SPOX: Fällt der Start in Hamburg leichter, weil der Verein abgestiegen ist?

Schubert: Ich muss sehen, wie die Spieler die letzte negative Zeit in der Bundesliga verarbeiten. Viele aus dem Kader sind aufgestiegen und haben jetzt gegen Ende gemerkt, dass sie an Grenzen gestoßen sind. Wir wollen den Jungs wieder Erfolgserlebnisse und eine Leichtigkeit vermitteln. Es kann aber sein, dass wir einen kleineren Umbruch benötigen.

SPOX: Wovon hängt das ab?

Schubert: Die Verpflichtung von Lasse Sobiech ist ein deutliches Zeichen, dass wir den Kader verjüngen, aber auch die Qualität hochhalten wollen. Ich will einen Kader mit Spielern, die geil darauf sind, wieder oben mitzuspielen. Sie müssen zeigen, dass sie darauf brennen, wieder guten Fußball zu spielen. Wenn sie das machen, geht es weiter. Wenn nicht, muss man sich verändern.

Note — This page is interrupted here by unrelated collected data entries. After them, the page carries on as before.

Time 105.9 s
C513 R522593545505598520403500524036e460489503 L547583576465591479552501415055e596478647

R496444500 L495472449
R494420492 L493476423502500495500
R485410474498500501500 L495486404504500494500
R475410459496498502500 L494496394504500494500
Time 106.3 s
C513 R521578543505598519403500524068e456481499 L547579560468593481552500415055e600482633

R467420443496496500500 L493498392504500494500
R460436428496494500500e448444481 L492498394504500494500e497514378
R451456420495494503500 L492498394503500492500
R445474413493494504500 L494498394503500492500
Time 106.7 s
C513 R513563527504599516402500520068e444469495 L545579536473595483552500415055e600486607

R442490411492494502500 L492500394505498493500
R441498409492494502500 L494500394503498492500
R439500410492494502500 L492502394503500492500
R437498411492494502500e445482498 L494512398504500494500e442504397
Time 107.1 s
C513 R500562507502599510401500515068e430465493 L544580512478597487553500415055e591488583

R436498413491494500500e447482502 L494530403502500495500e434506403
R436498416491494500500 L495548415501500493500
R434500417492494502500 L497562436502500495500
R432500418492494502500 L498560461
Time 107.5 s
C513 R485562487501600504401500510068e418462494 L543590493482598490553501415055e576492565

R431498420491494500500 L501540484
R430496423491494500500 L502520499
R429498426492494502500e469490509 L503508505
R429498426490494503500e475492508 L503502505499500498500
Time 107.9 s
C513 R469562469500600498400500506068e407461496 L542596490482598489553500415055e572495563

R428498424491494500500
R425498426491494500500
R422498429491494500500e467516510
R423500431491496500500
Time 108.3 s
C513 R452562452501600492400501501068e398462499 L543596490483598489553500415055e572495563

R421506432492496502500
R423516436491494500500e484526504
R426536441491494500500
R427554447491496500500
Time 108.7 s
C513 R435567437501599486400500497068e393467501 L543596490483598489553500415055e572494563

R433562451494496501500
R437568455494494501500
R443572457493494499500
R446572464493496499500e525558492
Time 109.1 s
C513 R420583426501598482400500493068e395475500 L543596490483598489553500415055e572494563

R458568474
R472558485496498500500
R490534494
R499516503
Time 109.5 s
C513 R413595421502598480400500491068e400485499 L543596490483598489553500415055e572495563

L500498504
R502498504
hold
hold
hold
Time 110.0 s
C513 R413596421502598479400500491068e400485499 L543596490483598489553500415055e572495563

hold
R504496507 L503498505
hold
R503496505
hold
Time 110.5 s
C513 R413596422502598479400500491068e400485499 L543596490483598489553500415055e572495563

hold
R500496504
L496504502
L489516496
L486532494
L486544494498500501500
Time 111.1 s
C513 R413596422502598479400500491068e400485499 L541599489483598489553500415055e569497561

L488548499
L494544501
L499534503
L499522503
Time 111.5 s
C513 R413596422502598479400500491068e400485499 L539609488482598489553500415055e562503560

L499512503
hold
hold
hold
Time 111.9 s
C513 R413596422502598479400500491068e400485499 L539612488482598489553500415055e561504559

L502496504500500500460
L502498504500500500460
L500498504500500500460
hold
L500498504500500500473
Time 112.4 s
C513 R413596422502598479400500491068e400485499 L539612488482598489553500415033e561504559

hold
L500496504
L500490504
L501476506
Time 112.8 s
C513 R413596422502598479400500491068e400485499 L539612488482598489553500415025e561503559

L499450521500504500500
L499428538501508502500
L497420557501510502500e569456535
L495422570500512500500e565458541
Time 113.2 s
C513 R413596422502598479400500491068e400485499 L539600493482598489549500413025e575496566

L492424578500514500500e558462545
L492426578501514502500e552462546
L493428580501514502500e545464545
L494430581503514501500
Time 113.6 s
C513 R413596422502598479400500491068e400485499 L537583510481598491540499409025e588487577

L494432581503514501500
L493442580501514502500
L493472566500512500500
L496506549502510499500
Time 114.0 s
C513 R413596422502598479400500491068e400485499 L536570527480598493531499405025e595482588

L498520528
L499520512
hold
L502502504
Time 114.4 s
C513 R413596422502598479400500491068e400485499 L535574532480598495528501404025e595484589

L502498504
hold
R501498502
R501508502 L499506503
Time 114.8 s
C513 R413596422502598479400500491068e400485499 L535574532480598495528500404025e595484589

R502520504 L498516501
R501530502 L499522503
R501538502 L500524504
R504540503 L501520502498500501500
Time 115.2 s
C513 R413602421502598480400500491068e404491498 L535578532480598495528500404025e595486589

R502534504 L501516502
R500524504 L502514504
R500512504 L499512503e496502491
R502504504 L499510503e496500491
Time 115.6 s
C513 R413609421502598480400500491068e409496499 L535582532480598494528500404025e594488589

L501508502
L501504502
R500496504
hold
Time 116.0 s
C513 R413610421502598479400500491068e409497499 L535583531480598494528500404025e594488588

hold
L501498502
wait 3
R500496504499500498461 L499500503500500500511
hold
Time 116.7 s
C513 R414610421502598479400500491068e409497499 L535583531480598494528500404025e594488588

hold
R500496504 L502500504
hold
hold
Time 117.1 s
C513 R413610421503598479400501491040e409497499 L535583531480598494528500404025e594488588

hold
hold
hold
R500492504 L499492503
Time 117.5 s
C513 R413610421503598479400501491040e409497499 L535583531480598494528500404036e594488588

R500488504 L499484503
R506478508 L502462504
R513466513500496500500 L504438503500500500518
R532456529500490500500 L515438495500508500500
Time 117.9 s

SPOX: Wie groß sind die Fußstapfen von Holger Stanislawski?

Schubert: Stani hat den Verein geprägt. Er wird dort immer eine außergewöhnliche Persönlichkeit bleiben. Es geht für mich aber nicht darum, in seine Fußstapfen zu treten, sondern für den FC St. Pauli als Trainer zu arbeiten und zu leben. Mein Trainerteam und ich möchten einen Fußball spielen lassen, der zum Verein passt. Wir haben gewisse Vorstellungen und werden unseren Weg verfolgen. Es gibt Bereiche, in denen wir Kompromisse eingehen und welche, in denen wir keine machen können.

SPOX: Wer sind die größten Konkurrenten in der kommenden Saison?

Schubert: Mit Eintracht Frankfurt ist eine Mannschaft dabei, die ähnlich wie zuletzt Hertha BSC der Top-Favorit ist. Kommt Gladbach runter, werden auch sie dazu gehören. Greuther Fürth sagt jetzt schon, dass sie den Aufstieg unbedingt schaffen wollen. Cottbus und Duisburg sind ebenfalls mit dabei. Das heißt aber nicht, dass wir die nicht packen können. Wir wollen oben mitspielen. Es wird kein Selbstläufer und wir sind realistisch. Aber es ist alles möglich.